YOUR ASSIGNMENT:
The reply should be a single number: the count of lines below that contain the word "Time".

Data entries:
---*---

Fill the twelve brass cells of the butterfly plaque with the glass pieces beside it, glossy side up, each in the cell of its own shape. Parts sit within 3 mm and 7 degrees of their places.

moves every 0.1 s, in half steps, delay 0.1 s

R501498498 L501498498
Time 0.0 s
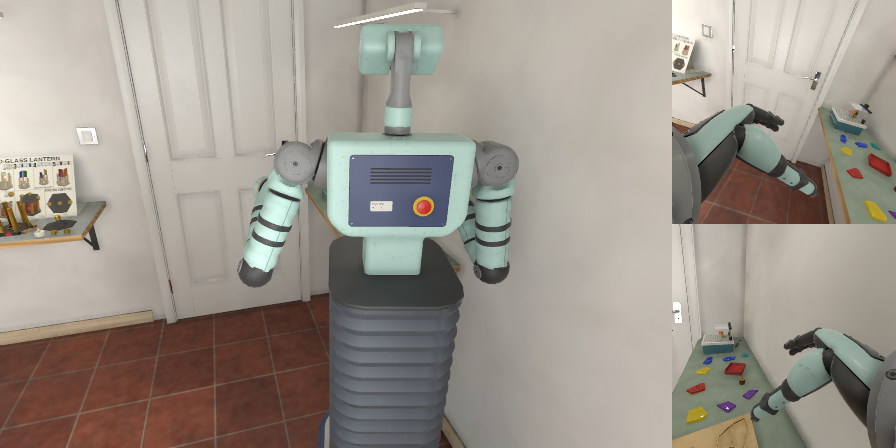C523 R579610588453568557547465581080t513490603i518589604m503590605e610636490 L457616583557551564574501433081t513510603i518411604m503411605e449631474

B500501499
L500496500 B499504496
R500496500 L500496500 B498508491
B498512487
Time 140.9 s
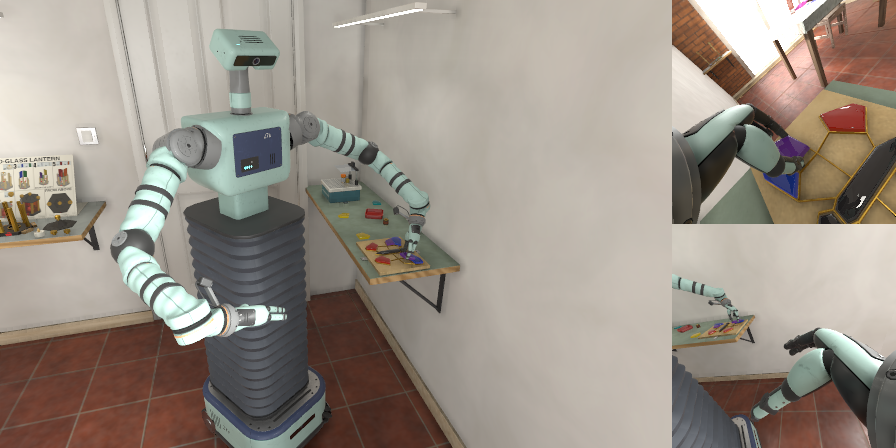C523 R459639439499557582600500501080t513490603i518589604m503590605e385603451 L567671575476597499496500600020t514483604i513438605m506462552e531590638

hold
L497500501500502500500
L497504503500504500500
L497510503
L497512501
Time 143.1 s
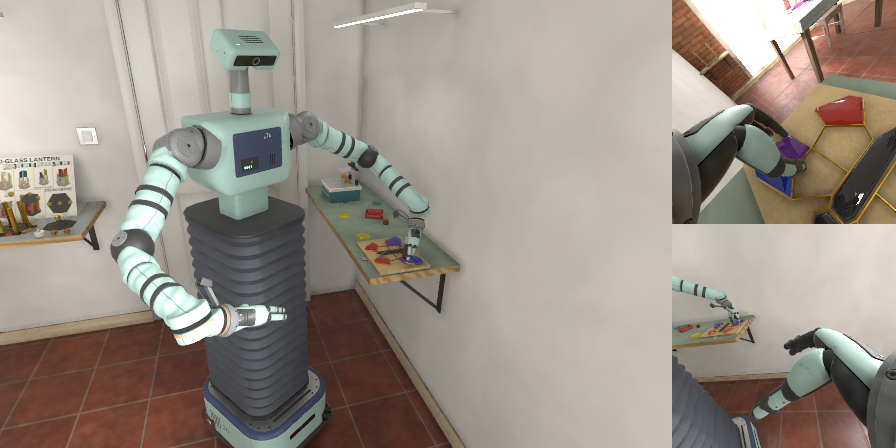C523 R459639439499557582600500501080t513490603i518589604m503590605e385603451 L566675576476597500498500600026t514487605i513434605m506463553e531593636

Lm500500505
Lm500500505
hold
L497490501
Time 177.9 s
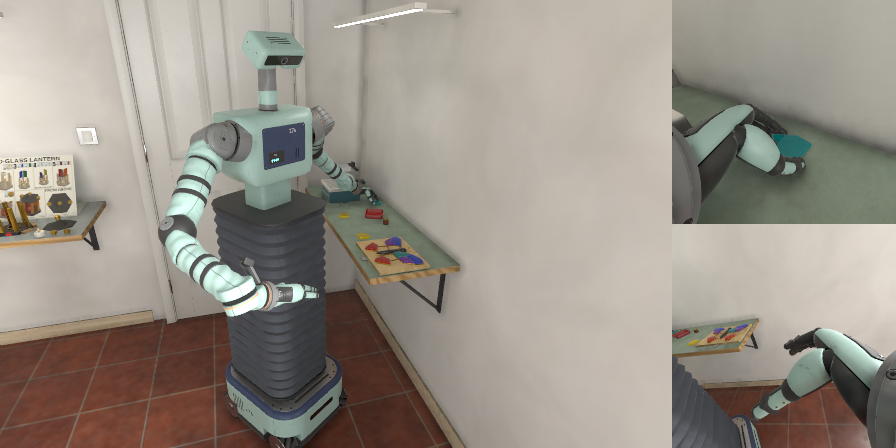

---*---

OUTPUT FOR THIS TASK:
4